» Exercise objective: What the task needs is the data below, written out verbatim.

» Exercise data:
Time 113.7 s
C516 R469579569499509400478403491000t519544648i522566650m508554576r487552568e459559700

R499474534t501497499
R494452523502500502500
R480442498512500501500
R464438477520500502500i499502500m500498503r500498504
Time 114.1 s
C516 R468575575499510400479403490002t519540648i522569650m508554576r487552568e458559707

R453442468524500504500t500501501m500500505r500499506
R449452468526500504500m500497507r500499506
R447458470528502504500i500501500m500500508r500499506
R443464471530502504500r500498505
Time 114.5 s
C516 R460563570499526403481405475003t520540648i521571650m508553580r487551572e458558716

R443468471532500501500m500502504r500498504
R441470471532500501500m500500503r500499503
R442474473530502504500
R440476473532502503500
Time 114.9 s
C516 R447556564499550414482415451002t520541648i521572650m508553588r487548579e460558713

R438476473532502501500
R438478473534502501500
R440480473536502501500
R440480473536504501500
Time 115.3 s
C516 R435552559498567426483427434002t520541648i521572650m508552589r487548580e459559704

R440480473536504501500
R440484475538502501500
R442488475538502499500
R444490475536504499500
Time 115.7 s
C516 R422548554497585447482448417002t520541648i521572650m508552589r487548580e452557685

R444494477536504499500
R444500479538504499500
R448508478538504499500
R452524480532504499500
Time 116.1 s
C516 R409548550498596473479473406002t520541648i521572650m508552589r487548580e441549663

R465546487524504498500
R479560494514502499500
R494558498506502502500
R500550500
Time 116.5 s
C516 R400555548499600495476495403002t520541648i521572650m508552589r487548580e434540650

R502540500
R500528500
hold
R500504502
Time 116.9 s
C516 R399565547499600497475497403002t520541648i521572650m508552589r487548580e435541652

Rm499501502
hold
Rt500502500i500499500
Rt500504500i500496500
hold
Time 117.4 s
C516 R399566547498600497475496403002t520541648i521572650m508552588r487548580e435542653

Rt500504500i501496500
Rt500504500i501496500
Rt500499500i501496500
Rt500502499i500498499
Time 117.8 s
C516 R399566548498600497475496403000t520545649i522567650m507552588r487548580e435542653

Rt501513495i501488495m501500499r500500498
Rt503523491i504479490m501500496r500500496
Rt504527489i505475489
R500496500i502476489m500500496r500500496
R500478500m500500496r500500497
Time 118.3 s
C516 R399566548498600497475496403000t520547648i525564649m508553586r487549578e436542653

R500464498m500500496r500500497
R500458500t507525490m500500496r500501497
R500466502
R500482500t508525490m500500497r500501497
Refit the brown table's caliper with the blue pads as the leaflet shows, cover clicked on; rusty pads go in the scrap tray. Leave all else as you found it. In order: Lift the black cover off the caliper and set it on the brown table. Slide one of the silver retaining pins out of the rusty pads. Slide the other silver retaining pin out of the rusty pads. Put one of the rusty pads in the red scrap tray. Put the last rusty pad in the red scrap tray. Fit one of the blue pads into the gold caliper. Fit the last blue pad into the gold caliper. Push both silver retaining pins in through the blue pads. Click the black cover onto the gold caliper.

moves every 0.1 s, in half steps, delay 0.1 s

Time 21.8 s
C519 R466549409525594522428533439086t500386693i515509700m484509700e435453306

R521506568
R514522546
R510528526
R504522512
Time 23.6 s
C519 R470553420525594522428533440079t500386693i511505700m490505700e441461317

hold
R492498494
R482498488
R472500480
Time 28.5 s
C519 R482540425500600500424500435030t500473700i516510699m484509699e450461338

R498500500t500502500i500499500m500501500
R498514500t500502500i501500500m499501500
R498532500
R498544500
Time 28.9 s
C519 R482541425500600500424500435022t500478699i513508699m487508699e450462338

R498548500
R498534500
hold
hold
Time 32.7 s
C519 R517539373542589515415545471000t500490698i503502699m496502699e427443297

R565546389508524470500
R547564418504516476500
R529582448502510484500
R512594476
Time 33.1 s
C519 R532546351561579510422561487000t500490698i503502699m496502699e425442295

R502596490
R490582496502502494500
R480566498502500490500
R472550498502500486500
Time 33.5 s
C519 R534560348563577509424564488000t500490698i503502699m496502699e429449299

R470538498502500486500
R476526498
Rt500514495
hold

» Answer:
Time 113.7 s
C516 R469579569499509400478403491000t519544648i522566650m508554576r487552568e459559700

R499474534t501497499
R494452523502500502500
R480442498512500501500
R464438477520500502500i499502500m500498503r500498504
Time 114.1 s
C516 R468575575499510400479403490002t519540648i522569650m508554576r487552568e458559707

R453442468524500504500t500501501m500500505r500499506
R449452468526500504500m500497507r500499506
R447458470528502504500i500501500m500500508r500499506
R443464471530502504500r500498505
Time 114.5 s
C516 R460563570499526403481405475003t520540648i521571650m508553580r487551572e458558716

R443468471532500501500m500502504r500498504
R441470471532500501500m500500503r500499503
R442474473530502504500
R440476473532502503500
Time 114.9 s
C516 R447556564499550414482415451002t520541648i521572650m508553588r487548579e460558713

R438476473532502501500
R438478473534502501500
R440480473536502501500
R440480473536504501500
Time 115.3 s
C516 R435552559498567426483427434002t520541648i521572650m508552589r487548580e459559704

R440480473536504501500
R440484475538502501500
R442488475538502499500
R444490475536504499500
Time 115.7 s
C516 R422548554497585447482448417002t520541648i521572650m508552589r487548580e452557685

R444494477536504499500
R444500479538504499500
R448508478538504499500
R452524480532504499500
Time 116.1 s
C516 R409548550498596473479473406002t520541648i521572650m508552589r487548580e441549663

R465546487524504498500
R479560494514502499500
R494558498506502502500
R500550500
Time 116.5 s
C516 R400555548499600495476495403002t520541648i521572650m508552589r487548580e434540650

R502540500
R500528500
hold
R500504502
Time 116.9 s
C516 R399565547499600497475497403002t520541648i521572650m508552589r487548580e435541652

Rm499501502
hold
Rt500502500i500499500
Rt500504500i500496500
hold
Time 117.4 s
C516 R399566547498600497475496403002t520541648i521572650m508552588r487548580e435542653

Rt500504500i501496500
Rt500504500i501496500
Rt500499500i501496500
Rt500502499i500498499
Time 117.8 s
C516 R399566548498600497475496403000t520545649i522567650m507552588r487548580e435542653

Rt501513495i501488495m501500499r500500498
Rt503523491i504479490m501500496r500500496
Rt504527489i505475489
R500496500i502476489m500500496r500500496
R500478500m500500496r500500497
Time 118.3 s
C516 R399566548498600497475496403000t520547648i525564649m508553586r487549578e436542653

R500464498m500500496r500500497
R500458500t507525490m500500496r500501497
R500466502
R500482500t508525490m500500497r500501497
Refit the brown table's caliper with the blue pads as the leaflet shows, cover clicked on; rusty pads go in the scrap tray. Leave all else as you found it. In order: Lift the black cover off the caliper and set it on the brown table. Slide one of the silver retaining pins out of the rusty pads. Slide the other silver retaining pin out of the rusty pads. Put one of the rusty pads in the red scrap tray. Put the last rusty pad in the red scrap tray. Fit one of the blue pads into the gold caliper. Fit the last blue pad into the gold caliper. Push both silver retaining pins in through the blue pads. Click the black cover onto the gold caliper.

moves every 0.1 s, in half steps, delay 0.1 s

Time 21.8 s
C519 R466549409525594522428533439086t500386693i515509700m484509700e435453306

R521506568
R514522546
R510528526
R504522512
Time 23.6 s
C519 R470553420525594522428533440079t500386693i511505700m490505700e441461317

hold
R492498494
R482498488
R472500480
Time 28.5 s
C519 R482540425500600500424500435030t500473700i516510699m484509699e450461338

R498500500t500502500i500499500m500501500
R498514500t500502500i501500500m499501500
R498532500
R498544500
Time 28.9 s
C519 R482541425500600500424500435022t500478699i513508699m487508699e450462338

R498548500
R498534500
hold
hold
Time 32.7 s
C519 R517539373542589515415545471000t500490698i503502699m496502699e427443297

R565546389508524470500
R547564418504516476500
R529582448502510484500
R512594476
Time 33.1 s
C519 R532546351561579510422561487000t500490698i503502699m496502699e425442295

R502596490
R490582496502502494500
R480566498502500490500
R472550498502500486500
Time 33.5 s
C519 R534560348563577509424564488000t500490698i503502699m496502699e429449299

R470538498502500486500
R476526498
Rt500514495
hold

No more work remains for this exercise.